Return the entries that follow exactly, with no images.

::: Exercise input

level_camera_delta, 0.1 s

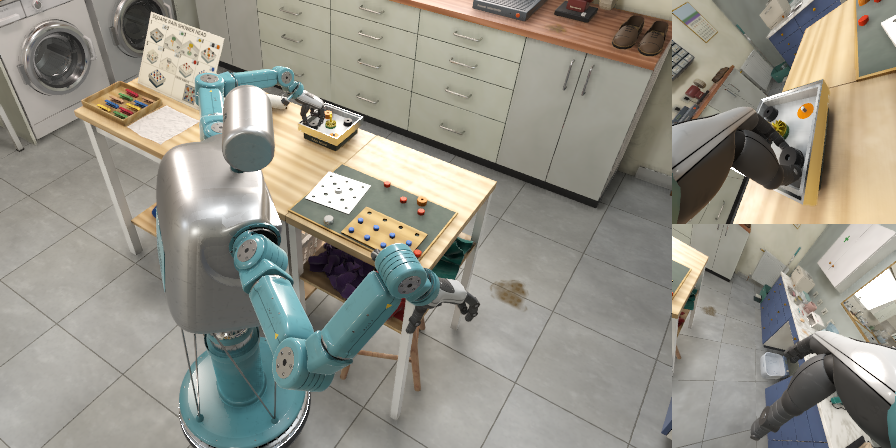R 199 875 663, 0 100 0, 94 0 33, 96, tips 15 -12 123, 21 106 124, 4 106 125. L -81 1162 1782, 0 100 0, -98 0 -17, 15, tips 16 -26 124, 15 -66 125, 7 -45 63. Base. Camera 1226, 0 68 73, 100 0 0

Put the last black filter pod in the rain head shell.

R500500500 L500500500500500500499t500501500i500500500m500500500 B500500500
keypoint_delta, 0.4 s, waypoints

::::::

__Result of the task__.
level_camera_delta, 0.1 s

R 199 875 663, 0 100 0, 94 0 33, 96, tips 15 -12 123, 21 106 124, 4 106 125. L -81 1162 1782, 0 100 0, -98 0 -17, 15, tips 16 -26 124, 15 -66 125, 7 -45 63. Base. Camera 1226, 0 68 73, 100 0 0

Put the last black filter pod in the rain head shell.

R500500500 L500500500500500500499t500501500i500500500m500500500 B500500500
keypoint_delta, 0.4 s, waypoints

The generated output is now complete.